Reflections Of The Void: The network performance within the cloud, an hidden enemy

Monday, January 25, 2010

The network performance within the cloud, an hidden enemy

A lot of people talked about the latency issue when hosting services in the cloud . Recently amazon latency hiccup revealed a deeper problem, but seems to be rarely discussed. While most focus on the network access and consume services from the cloud. I realise that their is a big unknown concerning network performance inside the cloud.

Could provider don't disclose their real infrastructure underlying their cloud offers. By doing so, cloud customers are completly left in the dark regarding the network linking their different instances. Leaving them with the false warm feeling that their are on top their own flat network.

What does it mean:

You have no idea of your network or I/O performance for your instance. Your virtual interface is sharing a physical (sometimes trunked) one(s) with other tenants collocated on the same physical server and theycompete with you for a share of the network pipe.
You have no idea of your network performance between multiple instances within the same cloud:

First your instances can be located in different branch of the infrastructure. Which means more network gears between them.
Then, Virtualizated network gears can also be thrown into the mix. Which add virtual switches and routers with sub optimal performance (remember they are software) but add greater flexibility.
Finally, the network traffic generated by all the tenants makes it very difficult (and expensive) to guaranty QoS throughout the infrastructure. Not to mention that capacity planning , measurement and management becomes extremely difficult because it is impossible to predict the(often asymmetric) bandwidth network consumption of the instance. A reason why cloud providers dream for hugely dense, multi-terabit, wire speed L2 switching fabrics.

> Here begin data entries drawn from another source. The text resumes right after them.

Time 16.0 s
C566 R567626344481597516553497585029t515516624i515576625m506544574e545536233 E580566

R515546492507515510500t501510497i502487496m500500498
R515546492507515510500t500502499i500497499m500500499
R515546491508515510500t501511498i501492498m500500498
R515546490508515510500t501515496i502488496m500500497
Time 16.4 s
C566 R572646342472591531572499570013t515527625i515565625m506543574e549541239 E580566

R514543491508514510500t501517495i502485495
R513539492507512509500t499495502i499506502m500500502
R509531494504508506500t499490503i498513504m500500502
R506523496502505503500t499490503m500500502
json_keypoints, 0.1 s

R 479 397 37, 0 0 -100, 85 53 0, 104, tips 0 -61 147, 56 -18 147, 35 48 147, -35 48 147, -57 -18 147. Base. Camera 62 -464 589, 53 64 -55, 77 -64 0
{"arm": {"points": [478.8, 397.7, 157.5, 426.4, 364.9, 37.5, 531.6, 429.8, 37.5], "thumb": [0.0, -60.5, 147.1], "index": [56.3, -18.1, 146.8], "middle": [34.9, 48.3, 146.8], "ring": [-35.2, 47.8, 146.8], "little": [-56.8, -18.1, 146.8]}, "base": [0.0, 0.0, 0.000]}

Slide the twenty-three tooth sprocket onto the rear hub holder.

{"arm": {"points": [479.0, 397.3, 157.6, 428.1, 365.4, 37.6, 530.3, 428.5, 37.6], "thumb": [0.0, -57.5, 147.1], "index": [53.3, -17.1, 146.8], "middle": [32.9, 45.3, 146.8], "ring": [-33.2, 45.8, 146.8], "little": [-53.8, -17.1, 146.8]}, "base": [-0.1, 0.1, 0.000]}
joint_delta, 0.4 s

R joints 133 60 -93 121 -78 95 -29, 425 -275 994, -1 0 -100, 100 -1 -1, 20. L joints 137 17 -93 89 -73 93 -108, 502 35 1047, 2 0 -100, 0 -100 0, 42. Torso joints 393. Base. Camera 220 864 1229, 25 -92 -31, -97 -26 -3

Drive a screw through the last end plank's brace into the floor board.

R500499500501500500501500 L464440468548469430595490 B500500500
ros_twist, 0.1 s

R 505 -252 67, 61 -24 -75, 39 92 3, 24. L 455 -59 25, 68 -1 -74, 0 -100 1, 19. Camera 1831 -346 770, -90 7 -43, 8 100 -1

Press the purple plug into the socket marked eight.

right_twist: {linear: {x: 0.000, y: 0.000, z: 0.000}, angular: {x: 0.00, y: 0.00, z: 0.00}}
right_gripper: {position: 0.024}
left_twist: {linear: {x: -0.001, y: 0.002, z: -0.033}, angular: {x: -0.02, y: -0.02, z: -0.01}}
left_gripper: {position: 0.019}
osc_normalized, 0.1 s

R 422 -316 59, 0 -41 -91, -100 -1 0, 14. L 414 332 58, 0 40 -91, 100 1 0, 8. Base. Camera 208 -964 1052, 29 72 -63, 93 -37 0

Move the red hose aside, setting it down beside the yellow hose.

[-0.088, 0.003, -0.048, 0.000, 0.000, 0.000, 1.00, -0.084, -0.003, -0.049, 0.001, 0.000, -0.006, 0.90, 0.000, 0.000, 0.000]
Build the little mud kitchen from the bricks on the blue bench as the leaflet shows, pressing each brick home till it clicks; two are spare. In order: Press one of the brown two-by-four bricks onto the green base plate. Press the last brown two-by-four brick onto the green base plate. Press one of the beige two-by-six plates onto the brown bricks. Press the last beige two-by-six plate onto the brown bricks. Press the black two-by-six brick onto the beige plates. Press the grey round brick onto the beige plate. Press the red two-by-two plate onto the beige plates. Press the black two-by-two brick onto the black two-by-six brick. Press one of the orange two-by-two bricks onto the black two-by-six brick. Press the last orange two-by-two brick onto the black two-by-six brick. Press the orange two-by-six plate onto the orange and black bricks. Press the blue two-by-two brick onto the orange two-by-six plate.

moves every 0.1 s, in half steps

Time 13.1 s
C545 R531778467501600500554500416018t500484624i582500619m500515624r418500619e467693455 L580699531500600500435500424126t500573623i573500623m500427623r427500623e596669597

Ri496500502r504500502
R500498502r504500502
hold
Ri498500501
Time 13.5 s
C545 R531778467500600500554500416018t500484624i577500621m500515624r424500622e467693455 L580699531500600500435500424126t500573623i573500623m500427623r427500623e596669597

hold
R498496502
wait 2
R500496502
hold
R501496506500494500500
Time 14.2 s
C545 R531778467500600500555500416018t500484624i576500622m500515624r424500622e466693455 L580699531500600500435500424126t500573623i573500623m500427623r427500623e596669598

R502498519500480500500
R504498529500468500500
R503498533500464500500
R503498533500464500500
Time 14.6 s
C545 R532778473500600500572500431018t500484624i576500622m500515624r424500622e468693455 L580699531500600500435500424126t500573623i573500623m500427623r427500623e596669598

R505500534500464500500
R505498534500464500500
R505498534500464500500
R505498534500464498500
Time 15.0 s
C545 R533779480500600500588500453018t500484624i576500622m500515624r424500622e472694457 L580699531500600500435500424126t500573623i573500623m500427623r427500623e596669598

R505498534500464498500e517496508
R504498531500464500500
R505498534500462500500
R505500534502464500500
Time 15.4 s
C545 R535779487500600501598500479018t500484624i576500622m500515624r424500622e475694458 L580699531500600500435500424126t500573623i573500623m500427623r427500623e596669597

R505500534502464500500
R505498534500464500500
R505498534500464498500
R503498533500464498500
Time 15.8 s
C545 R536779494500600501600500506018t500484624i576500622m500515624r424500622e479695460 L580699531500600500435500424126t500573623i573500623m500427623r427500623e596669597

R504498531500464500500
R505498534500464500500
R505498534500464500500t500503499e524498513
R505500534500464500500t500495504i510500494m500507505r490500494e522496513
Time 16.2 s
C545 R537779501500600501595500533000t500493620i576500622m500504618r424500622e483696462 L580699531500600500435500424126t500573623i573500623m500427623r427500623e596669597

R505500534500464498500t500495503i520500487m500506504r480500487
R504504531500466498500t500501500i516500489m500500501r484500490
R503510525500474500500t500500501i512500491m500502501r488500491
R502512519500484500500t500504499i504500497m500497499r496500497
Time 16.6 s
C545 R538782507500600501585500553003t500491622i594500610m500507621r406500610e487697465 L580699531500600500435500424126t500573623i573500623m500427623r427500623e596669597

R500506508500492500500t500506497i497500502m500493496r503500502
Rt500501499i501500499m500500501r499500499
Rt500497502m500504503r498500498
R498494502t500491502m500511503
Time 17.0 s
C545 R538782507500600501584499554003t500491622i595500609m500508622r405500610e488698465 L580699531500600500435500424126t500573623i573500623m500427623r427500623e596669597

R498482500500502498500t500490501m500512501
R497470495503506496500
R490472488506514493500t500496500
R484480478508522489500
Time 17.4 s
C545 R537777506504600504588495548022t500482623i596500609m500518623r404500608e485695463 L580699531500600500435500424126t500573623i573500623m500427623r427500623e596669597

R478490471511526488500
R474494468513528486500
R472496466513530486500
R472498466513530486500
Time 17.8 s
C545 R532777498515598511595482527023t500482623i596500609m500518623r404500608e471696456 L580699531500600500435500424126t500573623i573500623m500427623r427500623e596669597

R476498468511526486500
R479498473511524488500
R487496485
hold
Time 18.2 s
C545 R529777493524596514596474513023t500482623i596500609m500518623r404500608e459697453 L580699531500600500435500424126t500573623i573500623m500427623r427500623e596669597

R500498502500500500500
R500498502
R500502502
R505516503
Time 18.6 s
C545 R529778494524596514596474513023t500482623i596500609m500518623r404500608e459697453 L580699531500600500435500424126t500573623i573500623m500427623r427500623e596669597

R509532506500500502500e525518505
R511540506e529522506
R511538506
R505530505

As a consequence, there is not generally a published service level associated with throughput and latency within cloud. When oversubscription hit you, you often don't see it coming. Maybe cloud will become similar to the home broadband with advertised "unilimited" offers but with content ratio.

All this, makes it extremely difficult to deploy and guaranty the performance of services that rely on low latency and/or high bandwidth architectures such as high performance computing, web and database clusters, storage access, seismic analysis, large scale data analytics, financial services and algorithmic trading platform.

I can think of some solutions to these problems but this will be for another post.